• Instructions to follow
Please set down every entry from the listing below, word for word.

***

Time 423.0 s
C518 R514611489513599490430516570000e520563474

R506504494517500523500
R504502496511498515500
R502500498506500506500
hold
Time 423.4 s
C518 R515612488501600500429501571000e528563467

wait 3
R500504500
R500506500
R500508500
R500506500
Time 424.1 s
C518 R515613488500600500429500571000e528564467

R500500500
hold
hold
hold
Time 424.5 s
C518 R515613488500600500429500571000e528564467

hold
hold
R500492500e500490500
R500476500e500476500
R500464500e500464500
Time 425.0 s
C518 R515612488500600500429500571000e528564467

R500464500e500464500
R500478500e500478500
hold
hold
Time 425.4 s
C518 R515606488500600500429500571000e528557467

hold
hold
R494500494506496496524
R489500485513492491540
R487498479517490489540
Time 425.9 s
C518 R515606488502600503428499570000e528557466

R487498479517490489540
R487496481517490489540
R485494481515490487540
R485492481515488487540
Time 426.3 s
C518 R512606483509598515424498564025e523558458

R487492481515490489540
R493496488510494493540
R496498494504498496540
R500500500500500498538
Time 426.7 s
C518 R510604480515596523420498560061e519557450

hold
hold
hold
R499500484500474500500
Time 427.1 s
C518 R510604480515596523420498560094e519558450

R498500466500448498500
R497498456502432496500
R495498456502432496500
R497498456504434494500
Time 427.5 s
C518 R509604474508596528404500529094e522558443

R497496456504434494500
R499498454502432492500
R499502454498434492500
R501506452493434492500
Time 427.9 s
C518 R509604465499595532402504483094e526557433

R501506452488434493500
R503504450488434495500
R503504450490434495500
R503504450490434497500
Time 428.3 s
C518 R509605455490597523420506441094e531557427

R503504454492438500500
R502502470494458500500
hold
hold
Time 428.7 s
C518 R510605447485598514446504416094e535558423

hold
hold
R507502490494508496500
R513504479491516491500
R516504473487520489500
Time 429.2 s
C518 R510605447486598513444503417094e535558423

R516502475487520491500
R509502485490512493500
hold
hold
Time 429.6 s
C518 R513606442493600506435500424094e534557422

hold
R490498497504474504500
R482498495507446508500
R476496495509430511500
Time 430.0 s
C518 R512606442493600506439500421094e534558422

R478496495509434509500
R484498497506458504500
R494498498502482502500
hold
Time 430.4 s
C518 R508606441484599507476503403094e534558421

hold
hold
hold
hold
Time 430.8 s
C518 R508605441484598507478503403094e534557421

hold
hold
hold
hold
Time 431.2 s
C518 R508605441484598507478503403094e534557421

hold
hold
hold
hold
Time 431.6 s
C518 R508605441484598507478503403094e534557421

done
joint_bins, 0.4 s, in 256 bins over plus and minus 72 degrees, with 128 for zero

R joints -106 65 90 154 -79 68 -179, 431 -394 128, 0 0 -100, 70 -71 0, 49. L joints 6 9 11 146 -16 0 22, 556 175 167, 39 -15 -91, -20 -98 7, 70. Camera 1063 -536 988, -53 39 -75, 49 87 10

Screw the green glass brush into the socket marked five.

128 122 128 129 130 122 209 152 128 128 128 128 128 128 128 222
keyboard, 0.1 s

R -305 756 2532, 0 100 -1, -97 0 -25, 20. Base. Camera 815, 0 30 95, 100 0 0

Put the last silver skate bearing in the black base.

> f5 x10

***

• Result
Time 423.0 s
C518 R514611489513599490430516570000e520563474

R506504494517500523500
R504502496511498515500
R502500498506500506500
hold
Time 423.4 s
C518 R515612488501600500429501571000e528563467

wait 3
R500504500
R500506500
R500508500
R500506500
Time 424.1 s
C518 R515613488500600500429500571000e528564467

R500500500
hold
hold
hold
Time 424.5 s
C518 R515613488500600500429500571000e528564467

hold
hold
R500492500e500490500
R500476500e500476500
R500464500e500464500
Time 425.0 s
C518 R515612488500600500429500571000e528564467

R500464500e500464500
R500478500e500478500
hold
hold
Time 425.4 s
C518 R515606488500600500429500571000e528557467

hold
hold
R494500494506496496524
R489500485513492491540
R487498479517490489540
Time 425.9 s
C518 R515606488502600503428499570000e528557466

R487498479517490489540
R487496481517490489540
R485494481515490487540
R485492481515488487540
Time 426.3 s
C518 R512606483509598515424498564025e523558458

R487492481515490489540
R493496488510494493540
R496498494504498496540
R500500500500500498538
Time 426.7 s
C518 R510604480515596523420498560061e519557450

hold
hold
hold
R499500484500474500500
Time 427.1 s
C518 R510604480515596523420498560094e519558450

R498500466500448498500
R497498456502432496500
R495498456502432496500
R497498456504434494500
Time 427.5 s
C518 R509604474508596528404500529094e522558443

R497496456504434494500
R499498454502432492500
R499502454498434492500
R501506452493434492500
Time 427.9 s
C518 R509604465499595532402504483094e526557433

R501506452488434493500
R503504450488434495500
R503504450490434495500
R503504450490434497500
Time 428.3 s
C518 R509605455490597523420506441094e531557427

R503504454492438500500
R502502470494458500500
hold
hold
Time 428.7 s
C518 R510605447485598514446504416094e535558423

hold
hold
R507502490494508496500
R513504479491516491500
R516504473487520489500
Time 429.2 s
C518 R510605447486598513444503417094e535558423

R516502475487520491500
R509502485490512493500
hold
hold
Time 429.6 s
C518 R513606442493600506435500424094e534557422

hold
R490498497504474504500
R482498495507446508500
R476496495509430511500
Time 430.0 s
C518 R512606442493600506439500421094e534558422

R478496495509434509500
R484498497506458504500
R494498498502482502500
hold
Time 430.4 s
C518 R508606441484599507476503403094e534558421

hold
hold
hold
hold
Time 430.8 s
C518 R508605441484598507478503403094e534557421

hold
hold
hold
hold
Time 431.2 s
C518 R508605441484598507478503403094e534557421

hold
hold
hold
hold
Time 431.6 s
C518 R508605441484598507478503403094e534557421

done
joint_bins, 0.4 s, in 256 bins over plus and minus 72 degrees, with 128 for zero

R joints -106 65 90 154 -79 68 -179, 431 -394 128, 0 0 -100, 70 -71 0, 49. L joints 6 9 11 146 -16 0 22, 556 175 167, 39 -15 -91, -20 -98 7, 70. Camera 1063 -536 988, -53 39 -75, 49 87 10

Screw the green glass brush into the socket marked five.

128 122 128 129 130 122 209 152 128 128 128 128 128 128 128 222
keyboard, 0.1 s

R -305 756 2532, 0 100 -1, -97 0 -25, 20. Base. Camera 815, 0 30 95, 100 0 0

Put the last silver skate bearing in the black base.

> f5 x10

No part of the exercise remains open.